Wiltshire's Administratrix v. Kister

156 Ky. 168 | Ky. Ct. App. | 1913

*169Opinion of the Court by

William Rogers Clay,

Commissioner — Affirming.

James Wiltshire was killed by the explosion of a boiler owned and operated by the defendant, Frank L. Kister, Jr. His administratrix, Mary E. Wiltshire, brought this action to recover damages for his death. From a verdict and judgment in favor of defendant plaintiff appeals.

The facts are these: Defendant at the time of the accident operated a planing mill in the city of Bowling Green. On March 28, 1910, the boiler which furnished the power for the planing mill exploded. James Wilt-shire was killed and several others were injured. At the time of the accident James Wiltshire ran the edger. Finis Coleman was the regular engineer qt the mill. On the day of the accident he was summoned to the police court. His brother, Richard Coleman, took his place as engineer when the mill resumed operations after the noon hour. The explosion occurred shortly after one o’clock, p. m. The saw mill consisted of a shed about 60 feet long and 40 feet wide. Under the shed was the boiler, the engine, the edger, the saw and carriage. A few feet to the east of the shed were the tool house and the dust chute. The engine was about two feet from the edge of the boiler. The edger was about a foot from the side of the boiler, and the edger table, which was about 30 feet long, extended to within four feet of the carriage. John Kister, the foreman in charge, was engaged in filing a saw. When injured, James Wiltshire was running the edger.

Plaintiff based her right to recover on three grounds: (1) Incompetency of the engineer; (2) defective condition of the boiler; (3) defective condition of the pop valve.

On the question of the competency of the engineer, R. C. Coleman, Porter Wyatt, a young man 22 years of age, testified that in his opinion an experience of four or five months in running a laundry engine would not qualify one to run the engine at the saw mill. On cross-examination, however,' he testified that he had never worked at either of the laundries where R. C. Coleman had been employed, nor did he know how much steam each of the engines in those laundries carried, nor had he ever worked with Dick Coleman. Joe Nordlow, a chauffeur, testified that he had had several years experience in running engines. He had known Dick Cole*170man four or five years. In Ms opinion, Dick Coleman was not competent. On cross-examination lie stated that lie did not know the number of pounds of steam the engines in either of the Bowling Green laundries carried.
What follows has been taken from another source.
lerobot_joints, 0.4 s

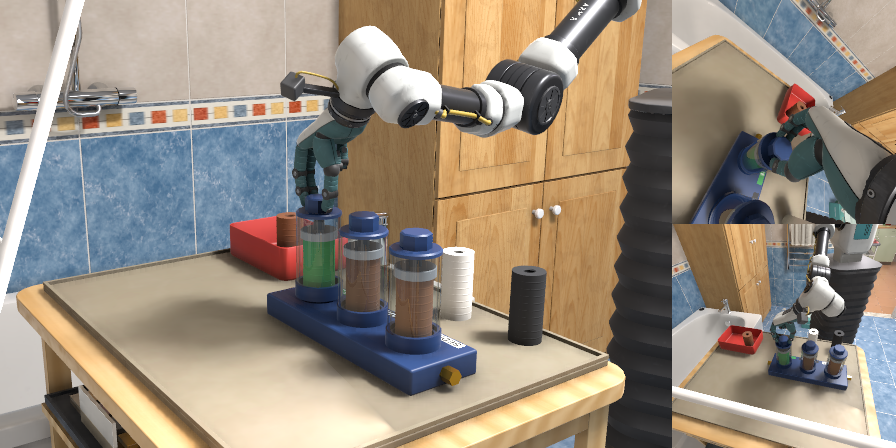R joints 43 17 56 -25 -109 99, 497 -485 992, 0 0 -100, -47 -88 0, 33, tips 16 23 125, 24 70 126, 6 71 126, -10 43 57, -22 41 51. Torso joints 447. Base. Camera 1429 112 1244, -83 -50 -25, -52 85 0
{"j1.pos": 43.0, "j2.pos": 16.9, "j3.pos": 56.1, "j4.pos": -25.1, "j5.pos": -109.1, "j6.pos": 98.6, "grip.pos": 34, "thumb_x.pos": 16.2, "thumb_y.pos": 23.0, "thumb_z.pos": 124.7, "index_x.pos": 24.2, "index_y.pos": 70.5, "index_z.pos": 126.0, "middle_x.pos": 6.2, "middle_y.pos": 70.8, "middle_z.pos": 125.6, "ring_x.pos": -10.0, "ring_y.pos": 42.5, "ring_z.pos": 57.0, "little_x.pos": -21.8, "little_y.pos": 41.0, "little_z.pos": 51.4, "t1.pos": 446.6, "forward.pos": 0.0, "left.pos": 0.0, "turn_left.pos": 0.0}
He had stepped in each of them on a few occasions, but did not make any examination of the engine or boiler where Dick Coleman was at work. He had had three days’ experience in repairing boilers.

On the other hand, Coleman’s competency was proven by John Kister, F.-L. Kister, Jr., Finis Coleman, B. J. Borrone, Sam Moseley and George H. Moseley. Mr. Borrone, of the Bowling Green Steam Laundry, testified that prior to the explosion Coleman had operated his engine for six months or more, and he regarded him as a competent, skillful engineer. The boiler in his laundry was a 50-horse power boiler, which was the same horse power as the one that exploded. Sam Moseley and George H. Moseley, proprietors of the Troy Laundry, who had employed R. C. Coleman for nearly a year prior to the explosion, testified that Coleman was a competent engineer.

There was no proof that defendant knew of Coleman ’s alleged incompetency, or that he could have known of it by the exercise of ordinary care.

There was evidence to the effect that the engineer had on 165 pounds of steam. When his attention was called to this fact the engineer said “I don’t give a dam if I blow it into hell.” One of two witnesses testified that the boiler was old and defective and the pop valve would not work. It was also shown that the boiler had been patched. On the other hand, the defendant showed that the pop valve worked properly and was set to pop off at 130 pounds pressure. At the time .of the accident the gauge showed 130 to 135 pounds of steam, and was popping off. Unless there was some hidden defect in the boiler, 165 pounds of steam could have been carried without danger. While it is true that the boiler had been patched the patches survived the explosion while other parts of the boiler were wrecked. Defendant further proved that the hammer test had been used on the boiler when it was set up. Only a short time before the explosion it had been thoroughly gone over, both inside and out. Upon the cause of the explosion, defendant introduced H. G. Brownell, a boiler expert of many years standing, who testified that the defect was one of lamination. This defect was in one of the rings of the boiler *171and not in the other three. The defective place was not discoverable by ordinary inspection, either within or without.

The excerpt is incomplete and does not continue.